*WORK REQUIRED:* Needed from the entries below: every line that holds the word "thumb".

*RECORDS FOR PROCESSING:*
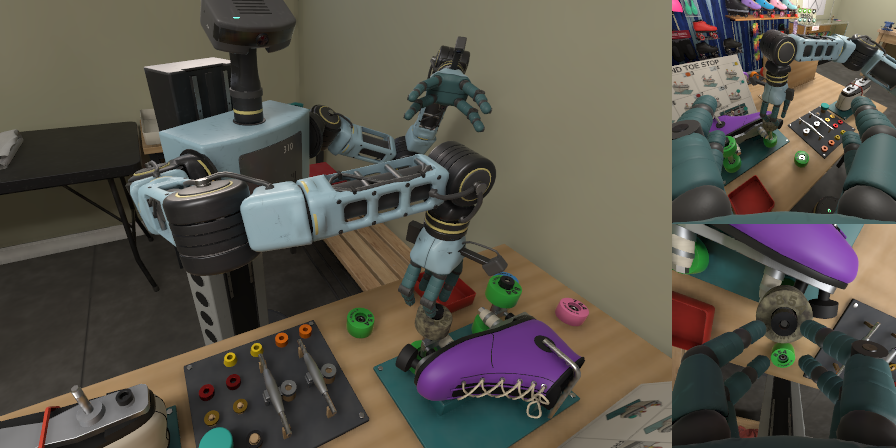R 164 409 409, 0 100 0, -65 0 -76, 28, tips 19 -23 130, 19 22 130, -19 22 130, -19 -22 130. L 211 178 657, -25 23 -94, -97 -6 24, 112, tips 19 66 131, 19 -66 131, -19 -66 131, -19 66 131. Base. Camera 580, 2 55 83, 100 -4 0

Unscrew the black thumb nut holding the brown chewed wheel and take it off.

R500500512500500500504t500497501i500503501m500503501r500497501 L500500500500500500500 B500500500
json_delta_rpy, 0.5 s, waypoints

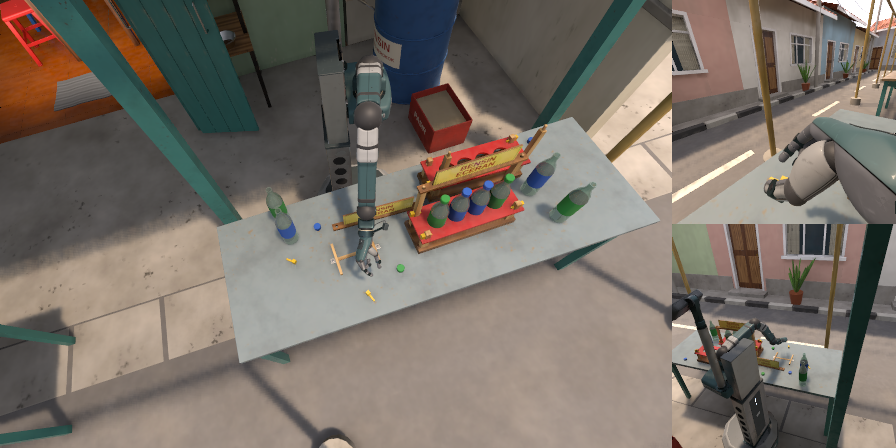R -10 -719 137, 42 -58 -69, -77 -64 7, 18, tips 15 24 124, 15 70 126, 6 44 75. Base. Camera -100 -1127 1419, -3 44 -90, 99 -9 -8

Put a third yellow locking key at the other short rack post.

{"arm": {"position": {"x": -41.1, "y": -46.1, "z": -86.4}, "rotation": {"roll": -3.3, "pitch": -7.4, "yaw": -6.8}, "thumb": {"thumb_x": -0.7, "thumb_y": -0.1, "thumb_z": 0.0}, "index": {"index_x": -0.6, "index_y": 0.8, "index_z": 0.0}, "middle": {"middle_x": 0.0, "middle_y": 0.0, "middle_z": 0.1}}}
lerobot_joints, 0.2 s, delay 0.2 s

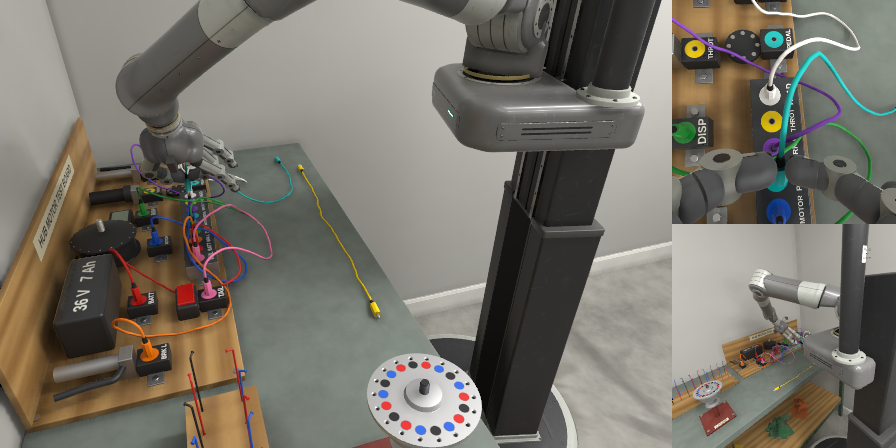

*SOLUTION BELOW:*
Unscrew the black thumb nut holding the brown chewed wheel and take it off.
{"arm": {"position": {"x": -41.1, "y": -46.1, "z": -86.4}, "rotation": {"roll": -3.3, "pitch": -7.4, "yaw": -6.8}, "thumb": {"thumb_x": -0.7, "thumb_y": -0.1, "thumb_z": 0.0}, "index": {"index_x": -0.6, "index_y": 0.8, "index_z": 0.0}, "middle": {"middle_x": 0.0, "middle_y": 0.0, "middle_z": 0.1}}}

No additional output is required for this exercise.